She had no idea how badly.
Sudden shame flooded me and disgust raged through every nerve even as my boner stiffened harder at the thought of her quivering under me. I made myself sick.
“Dammit,” I muttered and shook off Florence’s arm and blanket. I needed to get out of here. I needed to leave, to go somewhere, anywhere. I stood up, pushing her off until she fell back onto her bed.
I grabbed my jeans and hastily pulled it on, ignoring the pain in my leg.
“No!” Florence cried out, but I didn’t look at her. I bent down to seize my torn shirt.
My fingers had just grazed the fabric when a weight was thrown onto me and I froze. Florence pressed her cheek against my naked back and tightened her thin arms around my chest, her nails digging into my skin. I was breathing heavily and my heart was strangled, tied into knots. Florence’s breath heated upon contact, the condensation from her exhale dampening my skin.
“Alistair. Don’t go. Stay. Please. I want you to stay here with me.”
My heart skipped at her words, but …
“You can’t be here.” Mom’s eyes were cold. “Go away.”
“You think anyone likes you? That Reynolds likes you? Why would she? You’re nothing but a homeless bastard.” Kevin spat on my face. “A bastard no one wants or needs.”
“Don’t lie to me,” I seethed through my teeth. She didn’t want me. She didn’t need me. How could she possibly need me in her picture-perfect life? Everything I touched turned to shit. Everyone who came near me eventually recoiled in disgust.
I was garbage.

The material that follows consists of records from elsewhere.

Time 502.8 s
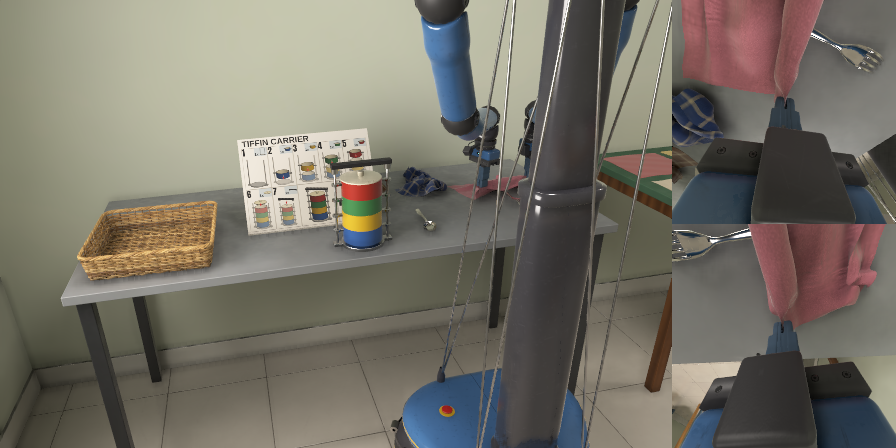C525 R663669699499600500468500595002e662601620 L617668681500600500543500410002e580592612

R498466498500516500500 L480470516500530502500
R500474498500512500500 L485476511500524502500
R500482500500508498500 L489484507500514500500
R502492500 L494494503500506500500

I was nothing. I was worthless.
Florence scratched deeper into my skin, tearing away at my very essence. She pulled me even closer as her head shook back and forth against my exposed back.
“Stop it! I’m not lying Alistair. Please, please. Don’t go. Please.” Her voice shattered and her hot tears slide down my skin. “Don’t leave again. Don’t go.”
Florence gave a shuddering sob that punctuated her words. “Don’t …”
I stared out the window at the beginning of a sunset flooding the horizon. The trees painted dark silhouettes against the sky and the world was so still, so quiet outside.
My heart ached with want. I so desperately wanted to believe.
“Please,” she whispered. Her fingers dug into my chest, scoring deep into my soul.
Her lips scalded me as she spoke.
“Please. Stay. Stay with me.”
It was over.
She had me.
For always.
Florence Reynolds, twenty-nine years old
I
woke up even more confused than when I’d gone to sleep. Not factoring in the soft throb of a mild hangover, the sunlight brought a spotlight to the previous night’s events. I groaned and rolled over in bed, pulling the comforter over my head.
The time at the bar was too intimate, too vulnerable. A strange sense of embarrassment grew in me and my face heated. I couldn’t believe I’d told him about Thailand, couldn’t believe I’d opened up to him.
I recalled the way his lips had felt against my hair, his strong arms around me.
A silent scream rang through my skull.
“Always.”
My eyes popped open and I hurriedly tumbled out of bed. I needed to get a move on if I harbored any hope of breaking free of this mental treadmill of mine.
I brushed my teeth, vigorously and with snapping motions to shake my thoughts out of my brain and the sensation of Alistair off my body. By the time I finished flossing, Alistair was nothing but a bad dream of a bad evening out.
At least that’s what I told myself as I got dressed.
With a shake of my head, I exited my bedroom and padded to the kitchen. I rounded the corner from the hallway to the living room and just barely avoided running into a bare foot jutting out from the couch.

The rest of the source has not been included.